Dr Steven Strauss, co-chair of the PRRI working group on genetically engineered (GE) trees, is director of the Tree Biosafety and Genomics Research Cooperative (TBGRC – previously known as TGERC) at Oregon State University and is a well-known advocate of the commercial benefits of genetically engineered trees. Members of TGERC, who contribute to research through financial and in-kind contributions, have included Arborgen, the world’s biggest forest biotechnology company – currently running field trials with GM poplar, eucalyptus, pine, sweetgum and cottonwood trees6; the paper and packaging group Mondi and paper company Potlatch. Recent work on GE trees has been funded by the US Departments of Agriculture, Energy and Agricultural Research Service (ARS), together with Arborgen. “That someone who has been funded by the likes of Weyerhaeuser, Monsanto and International Paper passes himself off as a publicly funded researcher is an affront to real publicly funded research.” Anne Petermann, Co-Director of Global Justice Ecology Project.

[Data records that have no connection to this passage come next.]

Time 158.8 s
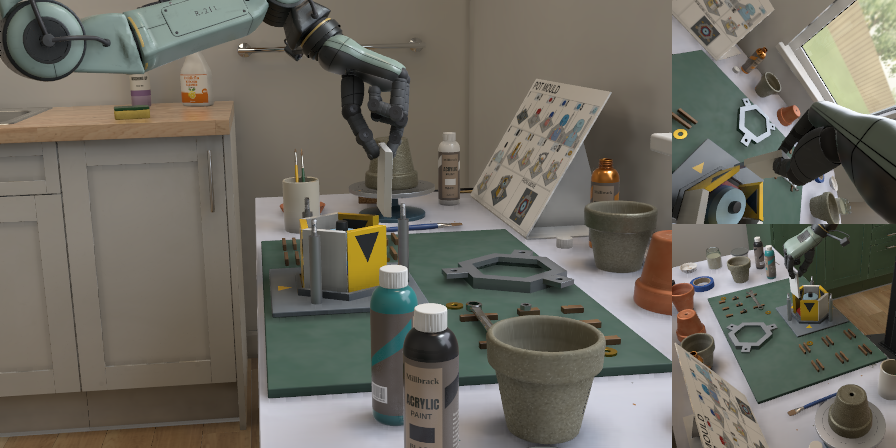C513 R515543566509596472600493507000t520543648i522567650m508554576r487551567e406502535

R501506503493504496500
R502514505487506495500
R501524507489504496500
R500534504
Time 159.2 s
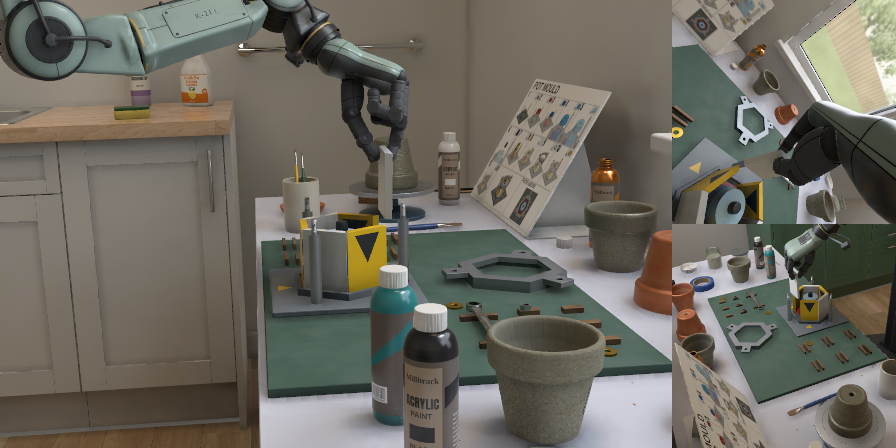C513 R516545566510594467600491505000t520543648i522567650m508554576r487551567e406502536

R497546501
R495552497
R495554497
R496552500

Other examples of PRRI members and industry links PRRI member Kelebohile Lekoape, was formerly South African Assistant Director of Genetics at the National Department of Agriculture and was instrumental in drafting the South African GMO Act. Lekoape was manager for Monsanto South Africa regulatory affairs in 2001 and has represented the biotechnology lobby group AfricaBio.7 Charles Mugoya was on the PRRI delegation in Curitiba for MOP3 in 2006 and represented the USAID-funded Association to Strengthen Agricultural Research in East and Central Africa (ASARECA), which facilitates collaborative research. According to the African Centre for Biosafety (ACB), the Association’s principal aim is to foster regional acceptance of GM through weak biosafety regulations. Dr. Florence Wambugu represents “A Harvest Biotech Foundation International”, Kenya on PRRI and is a well-known GM advocate who trained with Monsanto. “A Harvest” is backed by CropLife International. Dr Wambugu is also a DuPont Biotech Advisory Panelist, was twice winner of Monsanto’s Outstanding Performance Award and became the first Director of the AfriCentre of the International Service for the Acquisition of Agribiotech Applications (ISAAA), based in Kenya.8

Prof. Jaroslav Drobnik, a PRRI member from the Czech Republic is also well-known as an advocate of genetic engineering in the Czech Republic, giving lectures, writing articles and doing lobby work. He has acted as a consultant to Monsanto. He is also involved in the pro GE organisation, Biotrin – which disseminates information about biotechnology. PRRI member, Dr. Ervin Balazs, from the Department of Applied Genomics Agricultural Research Institute in Hungary, is one of the country’s most outspoken GMO supporters. He joined the Agricultural Research Institute following its controversial deal with Monsanto to genetically modify Hungarian bred corn varieties. The Institute had been considered a flagship of traditional plant breeding in Hungary, and the deal led to fears that Monsanto would have access to Hungarian corn germplasm. Dr. Balázs is also a key figure in the Zoltan Barabas Biotechnology Association – an organisation representing geneticists and industry in Hungary . Prof. Elena Badea from the University of Agricultural Sciences in Timisoara, Romania, is an advocate of GM in Romania and a member of PRRI. While head of the Romanian Biosafety Commission, she spoke out in favour of GM potatoes following a Ministry of Environment decision to reject field trials. She has been involved in a number of research contracts between Monsanto and the University in Timisoara.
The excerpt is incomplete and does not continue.